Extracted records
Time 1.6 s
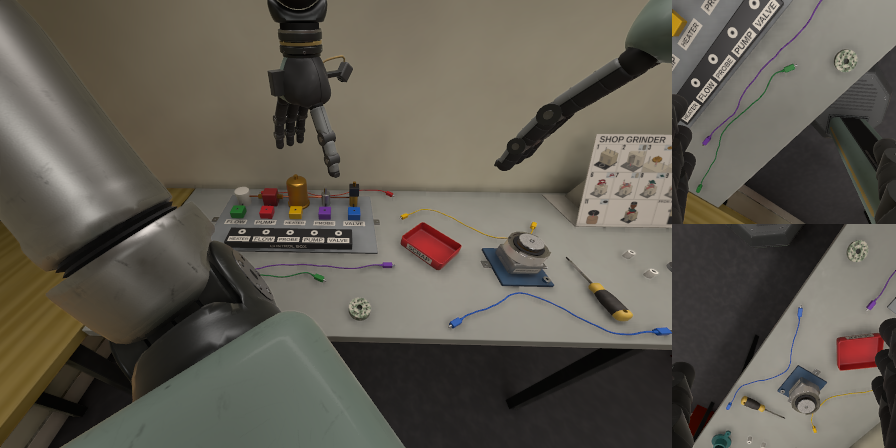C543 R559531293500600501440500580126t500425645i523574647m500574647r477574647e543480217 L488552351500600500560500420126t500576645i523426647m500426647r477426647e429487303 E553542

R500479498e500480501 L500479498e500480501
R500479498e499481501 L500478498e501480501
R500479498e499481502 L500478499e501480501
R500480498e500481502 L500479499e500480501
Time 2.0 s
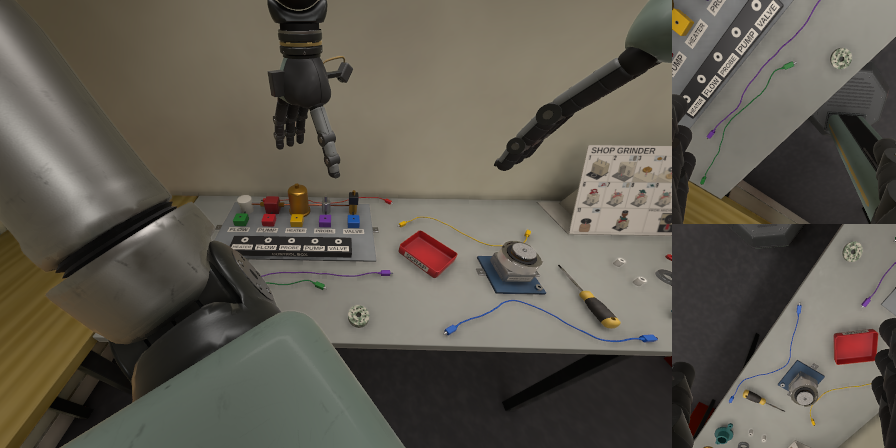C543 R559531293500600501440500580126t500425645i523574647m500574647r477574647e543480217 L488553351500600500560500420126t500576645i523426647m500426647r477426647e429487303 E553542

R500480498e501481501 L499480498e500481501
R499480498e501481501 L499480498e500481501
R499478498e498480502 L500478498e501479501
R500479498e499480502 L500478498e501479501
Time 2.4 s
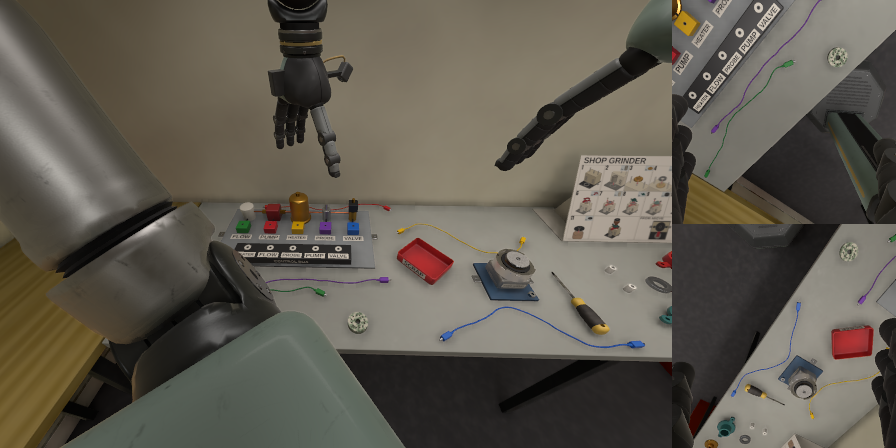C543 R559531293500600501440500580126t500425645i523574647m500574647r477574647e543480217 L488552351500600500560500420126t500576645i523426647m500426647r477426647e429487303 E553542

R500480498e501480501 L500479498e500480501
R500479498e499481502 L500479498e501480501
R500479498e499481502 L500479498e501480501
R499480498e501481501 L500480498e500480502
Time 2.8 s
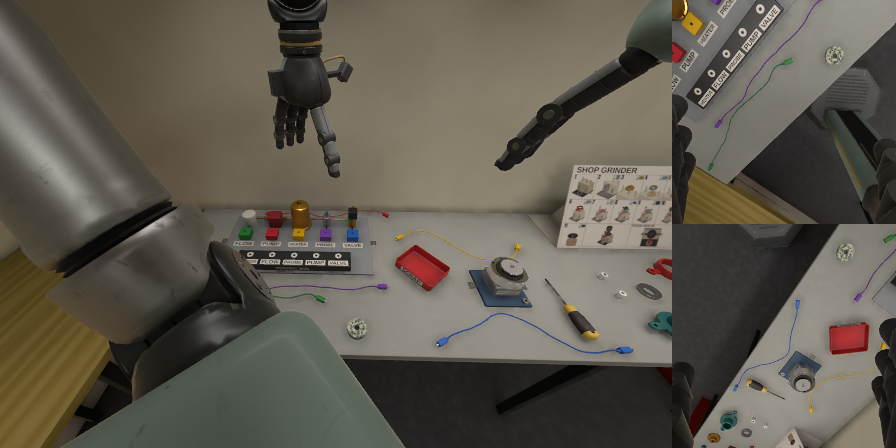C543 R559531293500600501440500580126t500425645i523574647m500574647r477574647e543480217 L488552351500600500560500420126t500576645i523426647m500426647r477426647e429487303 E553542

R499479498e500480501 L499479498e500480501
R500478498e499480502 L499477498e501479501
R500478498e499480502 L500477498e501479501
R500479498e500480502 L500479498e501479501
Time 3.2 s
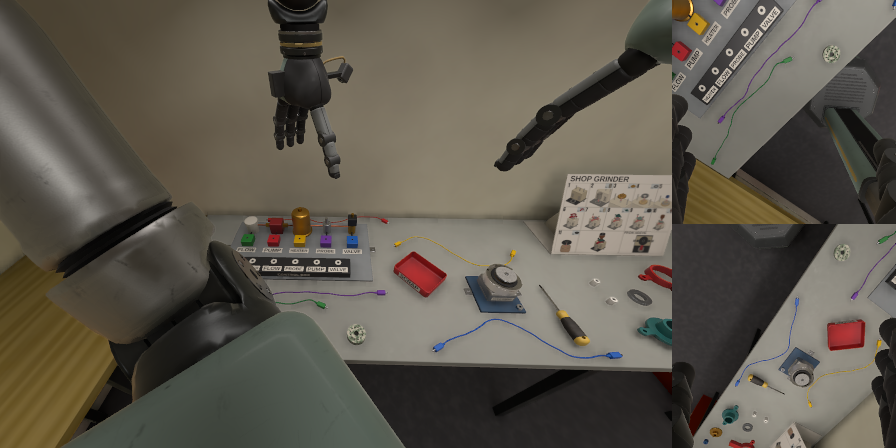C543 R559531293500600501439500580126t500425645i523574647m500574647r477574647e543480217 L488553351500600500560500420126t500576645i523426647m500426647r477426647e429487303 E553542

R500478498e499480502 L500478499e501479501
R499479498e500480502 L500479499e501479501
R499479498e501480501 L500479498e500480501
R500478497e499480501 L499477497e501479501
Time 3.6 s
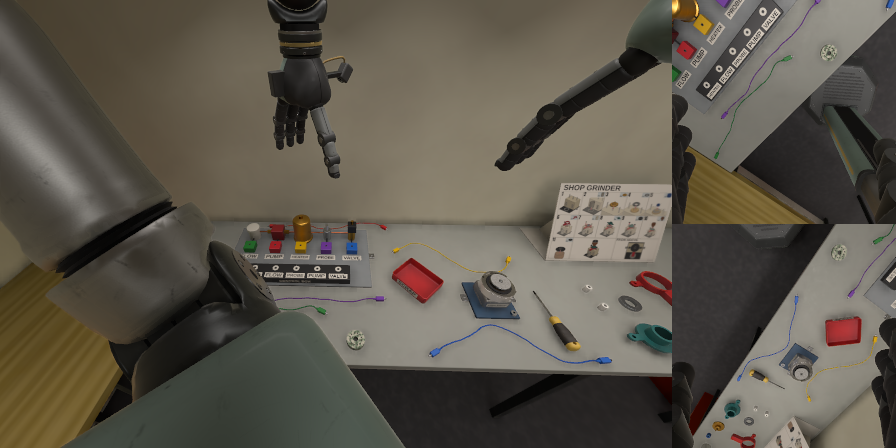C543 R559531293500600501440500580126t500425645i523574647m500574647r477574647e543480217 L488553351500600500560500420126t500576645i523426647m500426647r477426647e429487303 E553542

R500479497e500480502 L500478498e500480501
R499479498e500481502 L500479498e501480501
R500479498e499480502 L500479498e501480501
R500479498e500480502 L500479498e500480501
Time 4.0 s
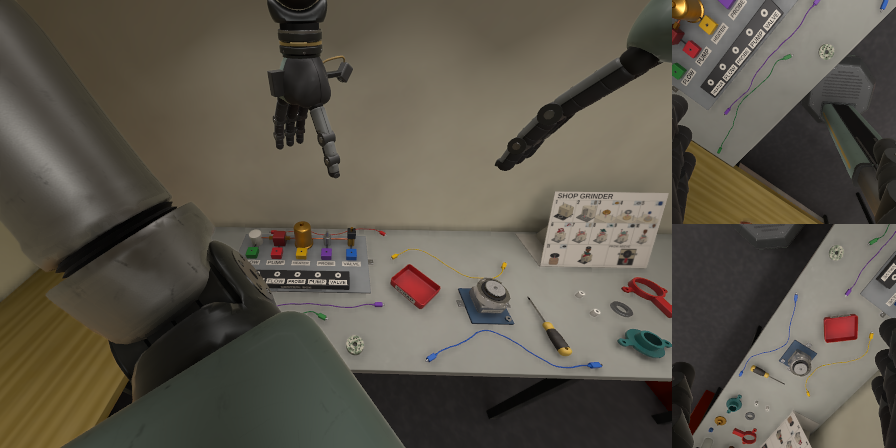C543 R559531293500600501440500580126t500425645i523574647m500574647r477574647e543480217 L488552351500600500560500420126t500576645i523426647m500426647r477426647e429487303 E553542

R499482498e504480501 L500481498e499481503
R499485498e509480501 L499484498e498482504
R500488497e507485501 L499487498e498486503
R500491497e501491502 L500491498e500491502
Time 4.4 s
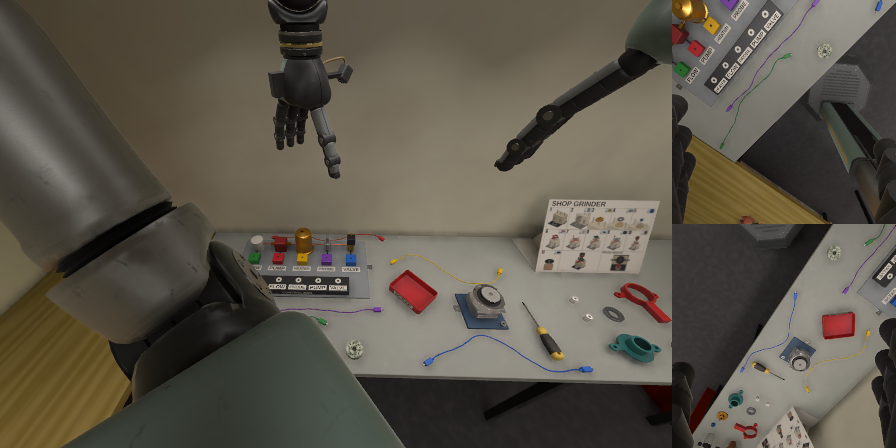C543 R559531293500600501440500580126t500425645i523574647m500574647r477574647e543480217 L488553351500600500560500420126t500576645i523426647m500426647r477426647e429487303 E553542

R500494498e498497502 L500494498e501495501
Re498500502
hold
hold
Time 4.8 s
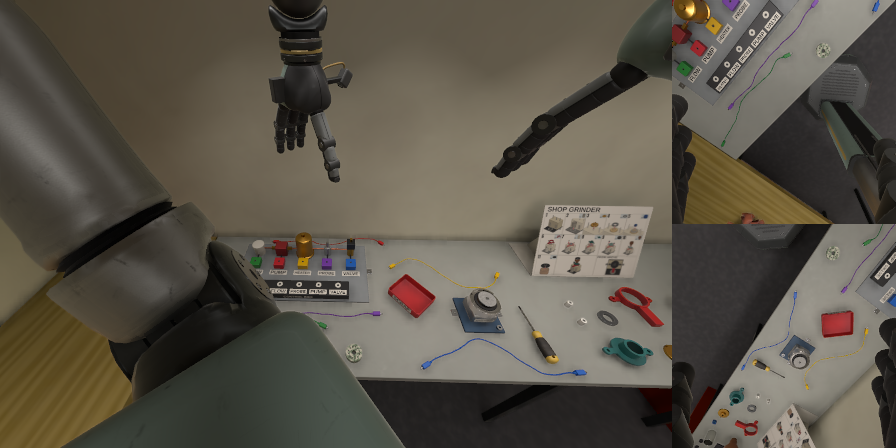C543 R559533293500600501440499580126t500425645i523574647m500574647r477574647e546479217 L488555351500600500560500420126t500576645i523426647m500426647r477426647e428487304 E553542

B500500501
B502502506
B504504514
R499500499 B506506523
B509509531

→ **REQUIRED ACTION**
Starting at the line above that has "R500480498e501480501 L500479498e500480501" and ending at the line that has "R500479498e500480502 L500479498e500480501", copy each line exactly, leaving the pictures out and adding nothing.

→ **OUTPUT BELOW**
R500480498e501480501 L500479498e500480501
R500479498e499481502 L500479498e501480501
R500479498e499481502 L500479498e501480501
R499480498e501481501 L500480498e500480502
Time 2.8 s
C543 R559531293500600501440500580126t500425645i523574647m500574647r477574647e543480217 L488552351500600500560500420126t500576645i523426647m500426647r477426647e429487303 E553542

R499479498e500480501 L499479498e500480501
R500478498e499480502 L499477498e501479501
R500478498e499480502 L500477498e501479501
R500479498e500480502 L500479498e501479501
Time 3.2 s
C543 R559531293500600501439500580126t500425645i523574647m500574647r477574647e543480217 L488553351500600500560500420126t500576645i523426647m500426647r477426647e429487303 E553542

R500478498e499480502 L500478499e501479501
R499479498e500480502 L500479499e501479501
R499479498e501480501 L500479498e500480501
R500478497e499480501 L499477497e501479501
Time 3.6 s
C543 R559531293500600501440500580126t500425645i523574647m500574647r477574647e543480217 L488553351500600500560500420126t500576645i523426647m500426647r477426647e429487303 E553542

R500479497e500480502 L500478498e500480501
R499479498e500481502 L500479498e501480501
R500479498e499480502 L500479498e501480501
R500479498e500480502 L500479498e500480501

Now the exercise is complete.